Money Owed to the IRS
If you owe back taxes, the IRS can issue a levy against your IRA. It will not charge an early withdrawal penalty as long as the IRS removes the funds directly.
Substantially Equal Periodic Payments (SEPPs)
The SEPP program allows you to make early withdrawals from an IRA or a retirement plan without the 10% penalty. One of the issues with SEPPS is that the rules are complex and require a financial professional to help you choose the right type of withdrawals and plan.
Under a SEPP plan, you must withdraw annual payouts from your account for five consecutive years or until you reach age 59½, whichever comes later.
You might be able to withdraw funds from your IRA if special circumstances affect many people financially. For example, the coronavirus pandemic caused many people to lose jobs or not work, which led Congress to pass a bill that included letting people access the funds in their IRAs to help pay bills without penalty.
If there is an event that affects many people financially, look for any new laws that might allow for early withdrawals from your IRA.
Natural disasters, economic recessions, or other declared emergencies in the future might be cause for tax relief measures on early IRA withdrawals.
Alternatives to Tapping an IRA for Funds
It’s always best to exhaust all of your other options before taking money from your IRA. This is because you need the compound interest growth over several years to have enough to retire on. Taking money out lowers the rate at which your money can compound.
Besides borrowing from a 401(k) plan and paying it back later, you have other options.
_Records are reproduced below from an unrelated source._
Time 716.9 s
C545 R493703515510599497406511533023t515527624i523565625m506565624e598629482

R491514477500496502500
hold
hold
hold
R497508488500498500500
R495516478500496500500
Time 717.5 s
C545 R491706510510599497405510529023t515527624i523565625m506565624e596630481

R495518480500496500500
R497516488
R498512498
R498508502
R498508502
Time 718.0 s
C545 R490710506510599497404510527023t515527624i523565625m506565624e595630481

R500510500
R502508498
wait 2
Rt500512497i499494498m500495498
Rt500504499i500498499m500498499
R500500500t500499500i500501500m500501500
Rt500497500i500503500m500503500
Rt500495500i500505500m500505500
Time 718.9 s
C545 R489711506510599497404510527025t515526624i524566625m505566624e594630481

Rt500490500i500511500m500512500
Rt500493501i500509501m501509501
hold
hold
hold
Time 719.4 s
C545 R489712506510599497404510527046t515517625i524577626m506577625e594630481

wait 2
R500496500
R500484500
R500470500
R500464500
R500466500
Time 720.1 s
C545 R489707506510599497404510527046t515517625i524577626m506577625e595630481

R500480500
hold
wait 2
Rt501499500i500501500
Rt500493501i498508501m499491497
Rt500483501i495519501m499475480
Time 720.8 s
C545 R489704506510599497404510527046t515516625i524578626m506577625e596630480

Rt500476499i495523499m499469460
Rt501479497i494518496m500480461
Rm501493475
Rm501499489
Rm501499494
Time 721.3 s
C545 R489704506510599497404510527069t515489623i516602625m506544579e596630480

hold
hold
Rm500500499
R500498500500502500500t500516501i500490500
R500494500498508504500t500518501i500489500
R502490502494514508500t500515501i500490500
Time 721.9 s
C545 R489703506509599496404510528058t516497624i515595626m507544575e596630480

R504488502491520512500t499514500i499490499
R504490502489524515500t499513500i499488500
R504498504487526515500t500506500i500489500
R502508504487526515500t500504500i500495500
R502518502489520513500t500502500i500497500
Some might include taking out a low-interest loan from a bank or credit union. You could look into refinancing your home mortgage or taking out a home equity loan if your home has increased in market value. You could also find a side gig to earn extra income if you have time.
- There are many reasons you can withdraw funds from an IRA or retirement account before age 59½ without the 10% additional tax. If you can help it, taking money from your IRA should always be your last resort.
- Early withdrawals from most IRAs are still taxable as income plus the 10% additional tax.
- If you have a Roth IRA, you can access the funds without penalty because it’s already been taxed.